The shooting came on the same day that President Vladimir V. Putin of Russia, a former K.G.B. agent, gave his annual televised news conference and hailed Russia’s political stability.

Shortly after Mr. Putin ended the marathon session with journalists, which lasted more than four hours, the Moscow night was filled with the shriek of sirens as police and ambulances raced to the headquarters of the security agency, known by its Russian acronym F.S.B.

Multiple videos from the scene, posted by bystanders, who happened to be in this busy area of the Russian capital, showed groups of policemen moving in the area with loud gunshots audible in the background.
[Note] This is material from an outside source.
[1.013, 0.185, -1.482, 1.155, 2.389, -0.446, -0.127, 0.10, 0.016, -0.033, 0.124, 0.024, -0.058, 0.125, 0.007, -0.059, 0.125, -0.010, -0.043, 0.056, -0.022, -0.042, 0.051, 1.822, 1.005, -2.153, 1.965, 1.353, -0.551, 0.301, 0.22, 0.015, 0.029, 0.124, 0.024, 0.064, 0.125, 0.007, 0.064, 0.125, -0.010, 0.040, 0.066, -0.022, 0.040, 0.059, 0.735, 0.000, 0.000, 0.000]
One police officer can be heard shouting to bystanders to run away from the scene.

The massive stone building was last attacked in 2015 when a Russian performance artist, Petr Pavlensky set fire to its wooden doors.

The building, constructed at the end of the 19th century for an insurance company and then heavily rebuilt during Soviet times, has been the headquarters of Russia’s secret police since soon after the 1917 communist revolution and acquired a forbidding reputation as a center of brutal repression during Stalin’s Great Terror of 1936-38, when its basement cells were used for torture and executions.

In the final years of the Soviet Union, which collapsed at the end of 1991, a square in front of what was then the K.G.B. headquarters became the scene of frequent protests by pro-democracy activists. In August 1991 they tore down a statue of the first secret police chief after the revolution, Felix Dzerzhinsky. Since Mr. Putin came to power nearly 20 years ago, the area around the Lubyanka has been off limits for protests.